DECRETO - DE 6 DE JULHO DE 1832

Manda estabelecer no Lago dos Tigres, na Provincia de Goyaz, um porto de embarque para o Pará, e formar alli com os Indios não civilisados, uma povoação com a denominação de - Porto Vermelho.

A Regencia, em Nome do Imperador o Senhor D. Pedro II, Ha por bem Sanccionar, e Mandar que se execute a seguinte Resolução da Assembléa Geral Legislativa, tomada sobre outra do Conselho Geral da Provincia de Goyaz:

Art. 1º O Governo da Provincia, depois de exactas vistorias no Lago dos Tigres, e barra deste no Rio Vermelho, escolherá um lugar para servir de porto de embarque para o Pará, offerecendo em todo o tempo um fundo de sete palmos de agua pelo menos.

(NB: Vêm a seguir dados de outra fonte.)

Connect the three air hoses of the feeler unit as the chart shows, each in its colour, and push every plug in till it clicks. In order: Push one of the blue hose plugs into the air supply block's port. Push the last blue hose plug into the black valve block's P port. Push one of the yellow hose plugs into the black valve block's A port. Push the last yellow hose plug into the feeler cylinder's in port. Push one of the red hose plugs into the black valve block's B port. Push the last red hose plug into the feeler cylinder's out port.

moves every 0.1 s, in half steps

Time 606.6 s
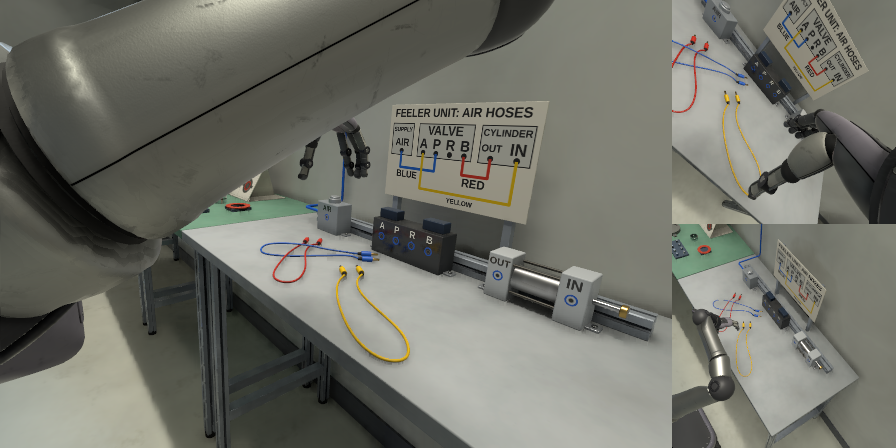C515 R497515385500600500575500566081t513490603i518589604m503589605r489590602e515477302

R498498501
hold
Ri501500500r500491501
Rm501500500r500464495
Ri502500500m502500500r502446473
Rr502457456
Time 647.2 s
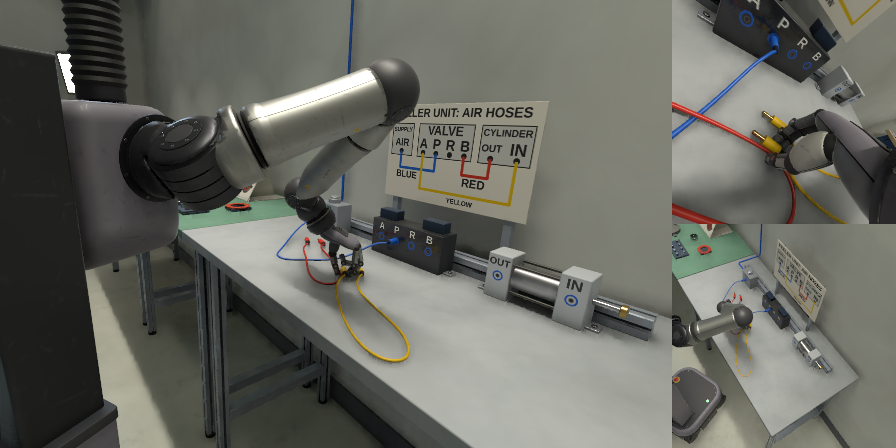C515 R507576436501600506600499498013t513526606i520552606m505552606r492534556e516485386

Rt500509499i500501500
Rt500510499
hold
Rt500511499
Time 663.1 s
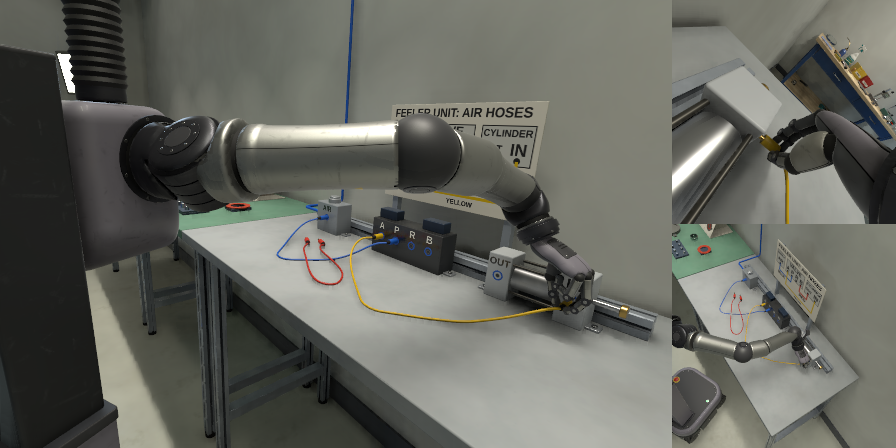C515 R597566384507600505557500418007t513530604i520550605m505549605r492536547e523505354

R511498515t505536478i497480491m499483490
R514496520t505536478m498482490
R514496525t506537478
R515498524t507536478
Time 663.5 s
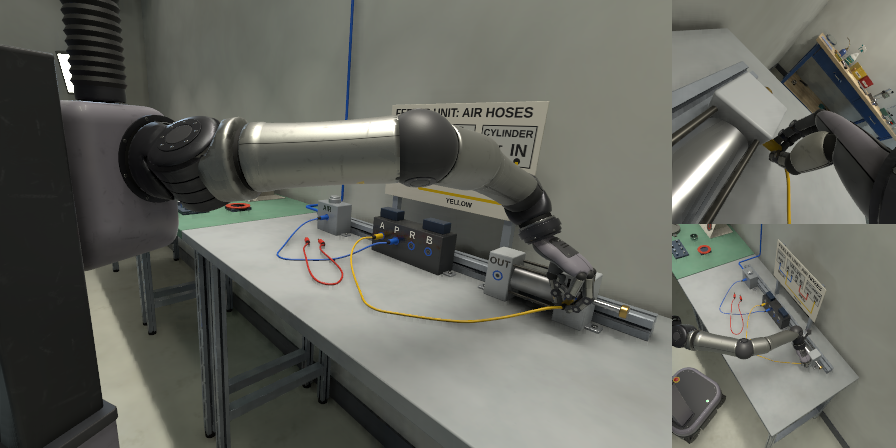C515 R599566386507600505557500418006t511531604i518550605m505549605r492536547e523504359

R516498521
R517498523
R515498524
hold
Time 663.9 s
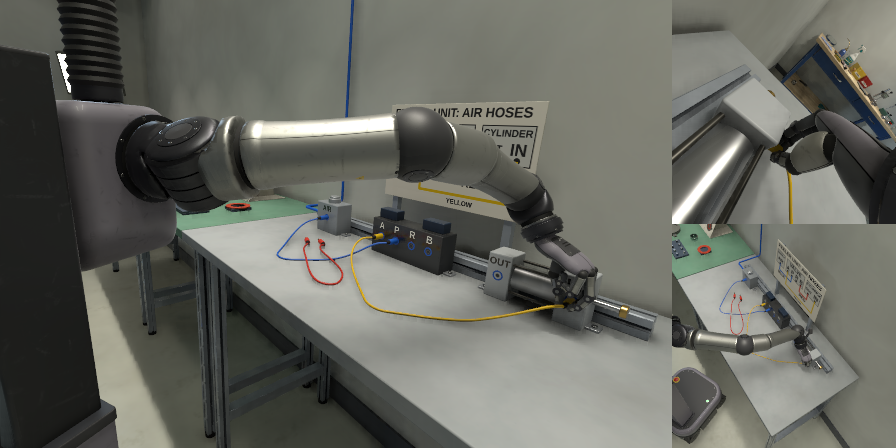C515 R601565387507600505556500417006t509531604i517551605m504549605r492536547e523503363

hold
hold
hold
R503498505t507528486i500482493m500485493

Art. 2º Feita a escolha deste lugar serão mandados para elle, e ahi aldeados todos os Indios não civilisados, que estiverem nas aldêas de S. José de Massamedes, e de Pedro lIl de Caretão.

Art. 3º Os Indios conduzirão todas as ferramentas, e utensilios portateis do seu trabalho nas ditas aldêas.

Art. 4º Um dos dous missionarios, ou outro qualquer Sacerdote, que fôr nomeado pelo Prelado, acompanhará os Indios para a nova povoação.

Art. 5º Dos mesmos Indios se escolherá um de cada aldêa para dirigir a sua horda debaixo das vistas de um Inspector, que será nomeado pelo Governo Provincial.

Art. 6º O mesmo Governo poderá despender com este Inspector qualquer quantia, não maior, que os duzentos e quarenta mil réis, que se poupam com o missionario supprimido.

Art. 7º A Junta da Fazenda fará vender em hasta publica os proprios nacionaes das ditas duas aldêas.

Art. 8º Não se farão quarteis para os Indios na nova povoação.

Art. 9º A Fazenda Publica auxiliará com algum dinheiro, ou materiaes, a construcção de uma casa de oração ampla, e decente.

Art. 10. O Governo, formando a planta da nova povoação, fará guardar a devida regularidade nos edificios, que se construirem.

Art. 11. Quaesquer Indios selvagens, que vierem a nós, serão addidos a esta povoação, que se denominará - Porto Vermelho -; excepto os menores de dezaseis annos, que serão divididos pelas familias, e mestres de officios.

Art. 12. Em tempo opportuno, a Junta da Fazenda fará construir uma casa de alfandega commoda para receber os generos que devam pagar direitos.

José Lino Coutinho, do Conselho de Sua Magestade Imperial, Ministro e Secretario de Estado dos Negocios do Imperio, o tenha assim entendido, e faça executar. Palacio do Rio de Janeiro, em seis de Julho de mil oitocentos trinta e dous, undecimo da Independencia e do Imperio.

FRANCISCO DE LIMA E SILVA.

JOSÉ DA COSTA CARVALHO.

JOÃO BRAULIO MONIZ.

José Lino Coutinho.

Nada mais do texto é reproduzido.